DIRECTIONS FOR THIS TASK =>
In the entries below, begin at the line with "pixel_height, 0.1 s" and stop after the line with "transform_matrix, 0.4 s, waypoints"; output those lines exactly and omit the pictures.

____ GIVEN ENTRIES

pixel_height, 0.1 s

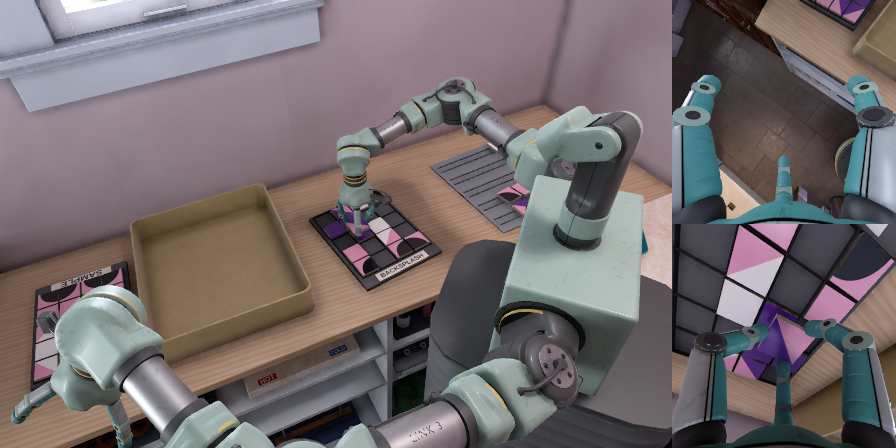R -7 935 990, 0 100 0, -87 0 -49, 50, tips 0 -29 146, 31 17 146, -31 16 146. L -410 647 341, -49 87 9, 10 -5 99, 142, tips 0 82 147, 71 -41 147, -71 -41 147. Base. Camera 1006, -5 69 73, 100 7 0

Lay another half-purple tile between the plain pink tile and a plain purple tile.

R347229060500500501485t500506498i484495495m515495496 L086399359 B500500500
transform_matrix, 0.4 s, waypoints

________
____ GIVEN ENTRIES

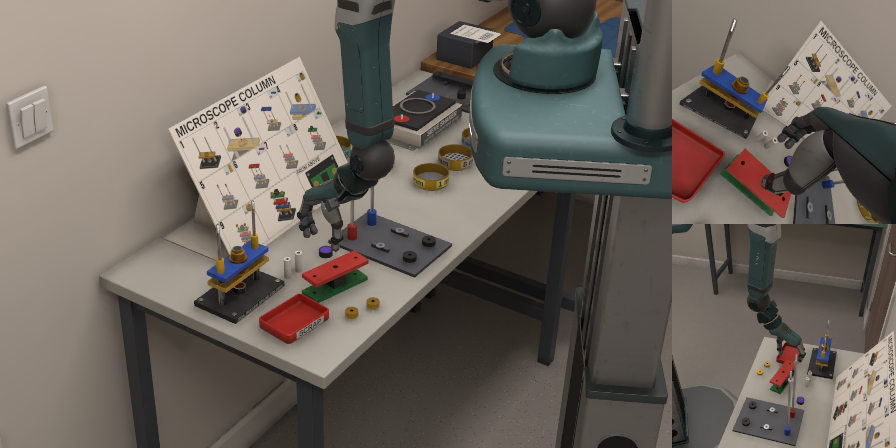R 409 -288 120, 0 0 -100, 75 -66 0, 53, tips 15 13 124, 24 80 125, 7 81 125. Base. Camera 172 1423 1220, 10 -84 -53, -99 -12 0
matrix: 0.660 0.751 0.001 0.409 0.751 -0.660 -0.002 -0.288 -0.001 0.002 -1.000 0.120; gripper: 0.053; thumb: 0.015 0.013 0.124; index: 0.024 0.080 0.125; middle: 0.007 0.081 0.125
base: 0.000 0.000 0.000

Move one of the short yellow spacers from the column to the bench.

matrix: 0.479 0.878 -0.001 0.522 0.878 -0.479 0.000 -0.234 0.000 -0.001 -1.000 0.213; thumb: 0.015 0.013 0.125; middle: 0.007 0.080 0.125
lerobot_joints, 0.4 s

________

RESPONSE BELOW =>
pixel_height, 0.1 s

R -7 935 990, 0 100 0, -87 0 -49, 50, tips 0 -29 146, 31 17 146, -31 16 146. L -410 647 341, -49 87 9, 10 -5 99, 142, tips 0 82 147, 71 -41 147, -71 -41 147. Base. Camera 1006, -5 69 73, 100 7 0

Lay another half-purple tile between the plain pink tile and a plain purple tile.

R347229060500500501485t500506498i484495495m515495496 L086399359 B500500500
transform_matrix, 0.4 s, waypoints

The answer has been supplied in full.